I prefer Teleport Pro over its only open-source equivalent, HTTrack, because of its ability to analyze forms and because the process of downloading content via threads in HTTrack is rather slow.  I often prefer open-source solutions, and this article will be proof of how I am often supported in my projects by Linux, despite frequently preferring Windows-centric solutions for projects involving data.  A notable exception to this would be the software package RapidMiner, which consists of a combination of commercial and open-source elements.

When I examined the downloaded file, I spotted the problem after some careful evaluation.  The links only consisted of GET variables without including the domain name to which to apply them to.

So, instead of: http://www.indeed.com/index.php&q="example" (which was only constructed for example purposes; this is not actually valid), it was trying to retrieve &q="example", which makes no sense by itself.

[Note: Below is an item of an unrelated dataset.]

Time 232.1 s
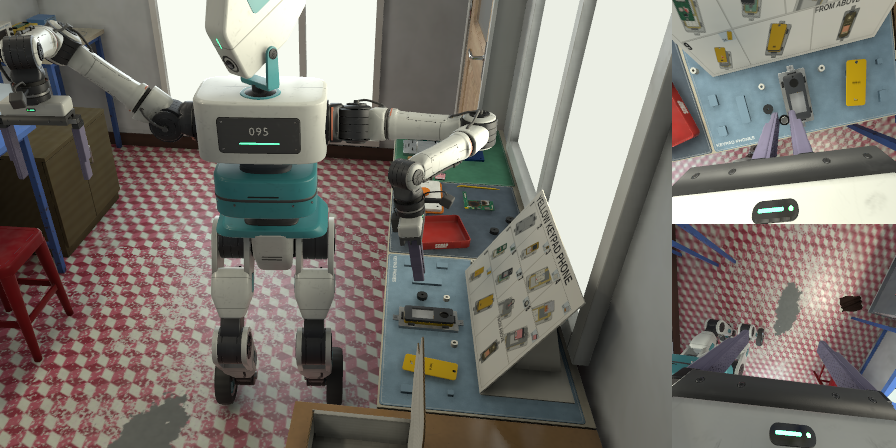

The probable solution almost immediately came to mind: that somehow providing Teleport Pro with a means to understand a domain name with its URL requests would resolve the issue.  I was familiar with this sort of technique through "port bouncing."

I had used a Windows "port bouncer" once before a long time ago (which will remain nameless), but I needed something modern. I found one designed for Linux called Barefoot.  I tried to get it to work under Cygwin, but Cygwin is lacking some header files that a full distribution of Linux would have, since it would require someone to code a particularized solution customized for the Cygwin platform to make it function like it does natively on a real Linux platform.  Such a solution hasn't made it into the standard Cygwin distribution yet.

So, I did the next best thing, since my intentions were to use Teleport Pro under Windows: I accomplished integrating and running this port bouncer under a concurrent, virtualized Linux session, and used it directly from Teleport Pro.

Once everything was set up correctly, and resolving an issue with VMware which confuses the concept of localhost as it would function under a non-virtualized session by using the VMware-generated IP address for the virtual Ethernet connection by specifying its real IP address as it is listed under ifconfig, spidering Indeed.com worked like a charm.

But all was not solved.  Indeed.com apparently has good automated firewall rules in place, since the spidering session for my first query only lasted about five minutes before Teleport Pro's retrieval threads were stagnated.  Issuing a different query allowed further transfer from Indeed.com, but the same stagnation problem prevented complete retrieval of the site.

Regardless, I am sure this obscure security implementation is used on other sites, and it stands, by itself as no reason to prevent one from spidering such a site.